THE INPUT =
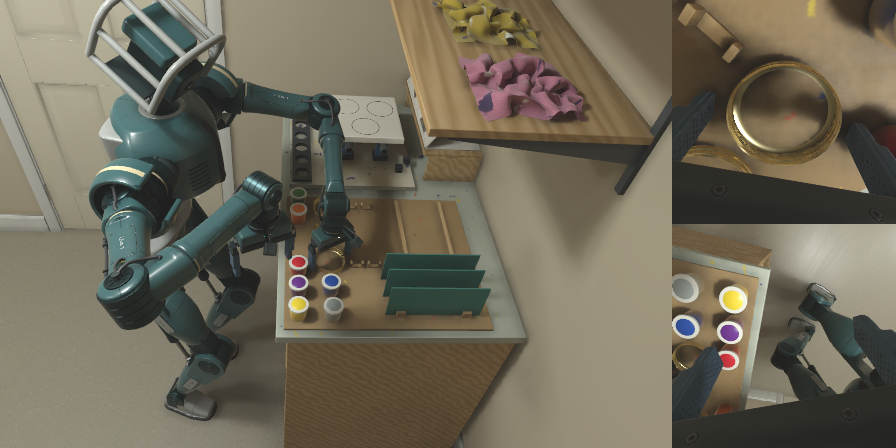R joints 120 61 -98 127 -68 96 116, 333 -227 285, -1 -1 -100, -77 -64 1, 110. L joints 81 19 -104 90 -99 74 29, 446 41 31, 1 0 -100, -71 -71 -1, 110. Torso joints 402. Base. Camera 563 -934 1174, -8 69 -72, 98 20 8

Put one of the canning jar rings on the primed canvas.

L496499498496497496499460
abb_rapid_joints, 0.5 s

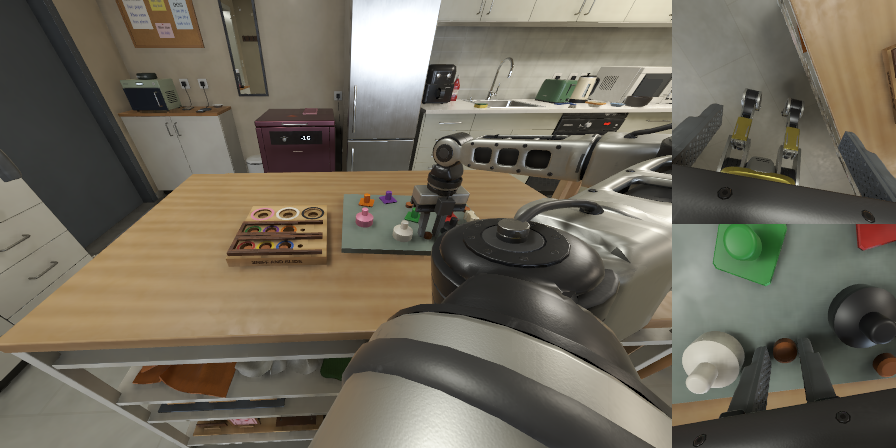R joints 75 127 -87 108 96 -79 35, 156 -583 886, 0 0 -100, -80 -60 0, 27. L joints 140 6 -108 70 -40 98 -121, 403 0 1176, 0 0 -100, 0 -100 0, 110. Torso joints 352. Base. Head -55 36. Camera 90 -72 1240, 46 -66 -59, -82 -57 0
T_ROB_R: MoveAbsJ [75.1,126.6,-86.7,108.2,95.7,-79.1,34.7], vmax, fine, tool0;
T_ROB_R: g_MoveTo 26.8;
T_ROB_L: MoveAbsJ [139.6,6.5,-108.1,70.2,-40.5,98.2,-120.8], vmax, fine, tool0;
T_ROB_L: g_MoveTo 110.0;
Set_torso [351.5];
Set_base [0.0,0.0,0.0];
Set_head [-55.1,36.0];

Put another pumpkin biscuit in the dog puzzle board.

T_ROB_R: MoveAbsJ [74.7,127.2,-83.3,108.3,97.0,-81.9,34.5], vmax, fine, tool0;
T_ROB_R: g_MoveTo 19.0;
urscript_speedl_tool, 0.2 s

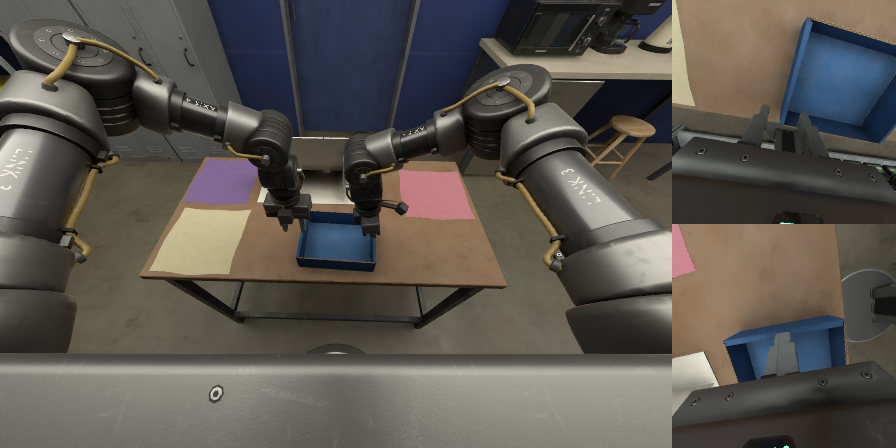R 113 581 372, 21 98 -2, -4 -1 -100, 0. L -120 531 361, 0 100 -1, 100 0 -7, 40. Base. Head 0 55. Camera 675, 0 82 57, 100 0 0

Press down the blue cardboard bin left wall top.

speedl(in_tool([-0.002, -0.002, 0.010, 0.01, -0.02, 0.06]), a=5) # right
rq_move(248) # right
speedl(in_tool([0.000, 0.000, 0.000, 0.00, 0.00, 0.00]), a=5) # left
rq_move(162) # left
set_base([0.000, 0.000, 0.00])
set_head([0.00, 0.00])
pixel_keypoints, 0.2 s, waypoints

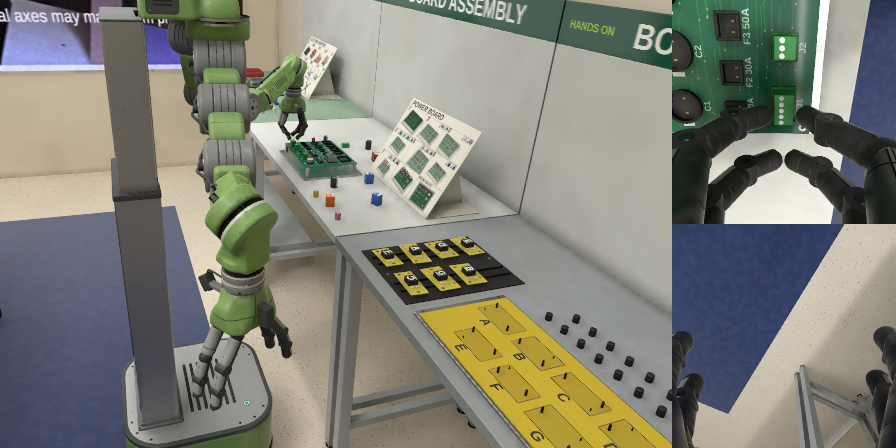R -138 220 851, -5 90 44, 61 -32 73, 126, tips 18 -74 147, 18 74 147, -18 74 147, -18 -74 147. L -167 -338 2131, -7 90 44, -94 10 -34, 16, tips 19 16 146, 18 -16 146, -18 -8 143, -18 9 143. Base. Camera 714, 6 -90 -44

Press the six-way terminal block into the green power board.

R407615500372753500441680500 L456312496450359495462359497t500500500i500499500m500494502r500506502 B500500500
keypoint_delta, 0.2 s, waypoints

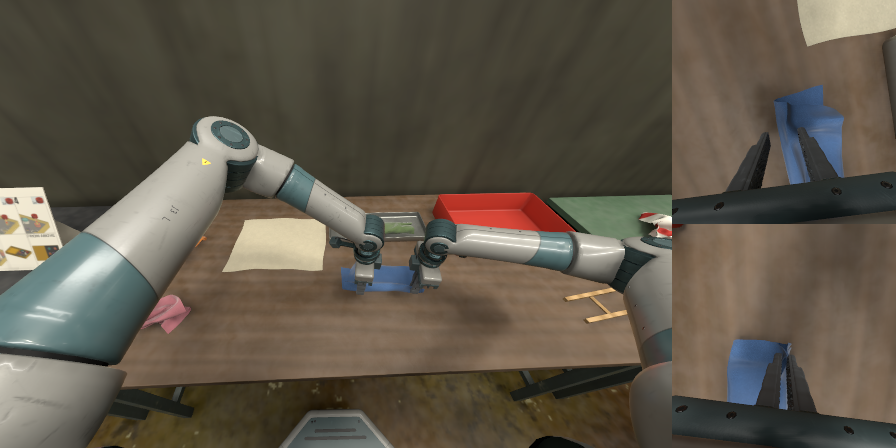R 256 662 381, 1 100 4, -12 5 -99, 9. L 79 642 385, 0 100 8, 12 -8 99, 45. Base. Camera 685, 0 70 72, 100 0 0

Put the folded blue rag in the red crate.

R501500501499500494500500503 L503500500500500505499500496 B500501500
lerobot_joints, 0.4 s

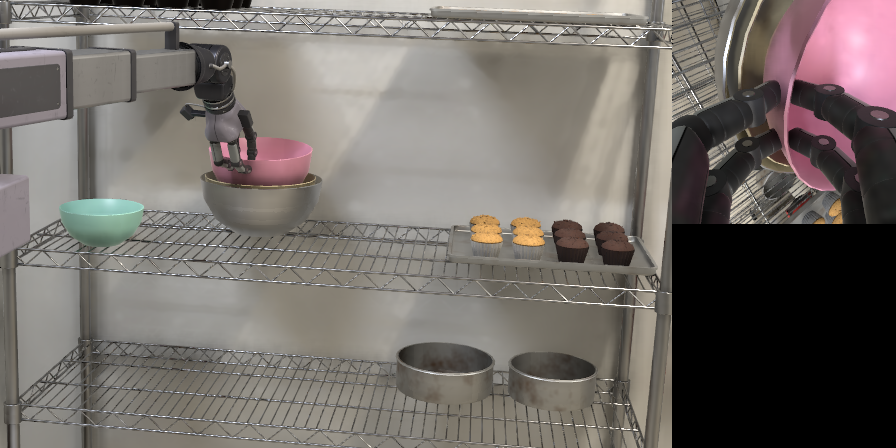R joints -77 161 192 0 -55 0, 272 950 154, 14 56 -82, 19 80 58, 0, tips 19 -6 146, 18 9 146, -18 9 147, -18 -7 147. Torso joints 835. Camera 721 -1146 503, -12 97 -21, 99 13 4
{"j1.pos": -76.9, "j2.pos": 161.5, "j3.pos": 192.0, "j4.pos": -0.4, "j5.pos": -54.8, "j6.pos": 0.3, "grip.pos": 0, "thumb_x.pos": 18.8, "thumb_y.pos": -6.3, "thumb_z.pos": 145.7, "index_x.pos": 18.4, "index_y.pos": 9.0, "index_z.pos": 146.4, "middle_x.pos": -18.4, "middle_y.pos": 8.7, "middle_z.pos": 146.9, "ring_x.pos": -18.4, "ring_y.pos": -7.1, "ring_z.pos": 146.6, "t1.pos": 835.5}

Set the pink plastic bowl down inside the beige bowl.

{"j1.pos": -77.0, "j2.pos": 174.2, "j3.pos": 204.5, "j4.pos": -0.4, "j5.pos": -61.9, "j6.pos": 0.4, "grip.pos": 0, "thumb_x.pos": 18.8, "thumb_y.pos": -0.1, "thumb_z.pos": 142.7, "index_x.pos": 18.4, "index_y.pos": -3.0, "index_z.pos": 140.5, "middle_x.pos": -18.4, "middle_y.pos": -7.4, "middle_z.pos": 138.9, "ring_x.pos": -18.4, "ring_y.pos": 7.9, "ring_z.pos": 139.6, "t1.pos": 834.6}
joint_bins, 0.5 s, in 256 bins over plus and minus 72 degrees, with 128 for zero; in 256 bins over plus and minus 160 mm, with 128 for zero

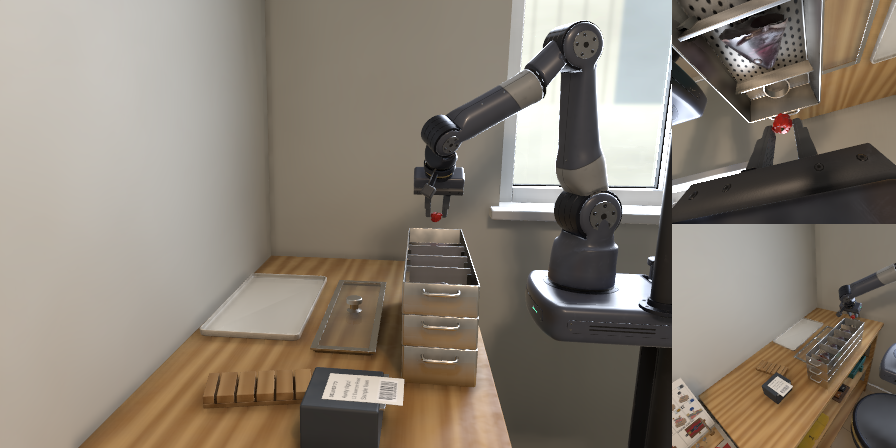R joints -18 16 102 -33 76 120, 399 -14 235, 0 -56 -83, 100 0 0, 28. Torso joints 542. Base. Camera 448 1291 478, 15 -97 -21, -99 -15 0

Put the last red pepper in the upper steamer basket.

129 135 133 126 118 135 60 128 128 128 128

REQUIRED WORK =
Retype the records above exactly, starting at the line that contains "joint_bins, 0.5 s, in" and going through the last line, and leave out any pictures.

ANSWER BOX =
joint_bins, 0.5 s, in 256 bins over plus and minus 72 degrees, with 128 for zero; in 256 bins over plus and minus 160 mm, with 128 for zero

R joints -18 16 102 -33 76 120, 399 -14 235, 0 -56 -83, 100 0 0, 28. Torso joints 542. Base. Camera 448 1291 478, 15 -97 -21, -99 -15 0

Put the last red pepper in the upper steamer basket.

129 135 133 126 118 135 60 128 128 128 128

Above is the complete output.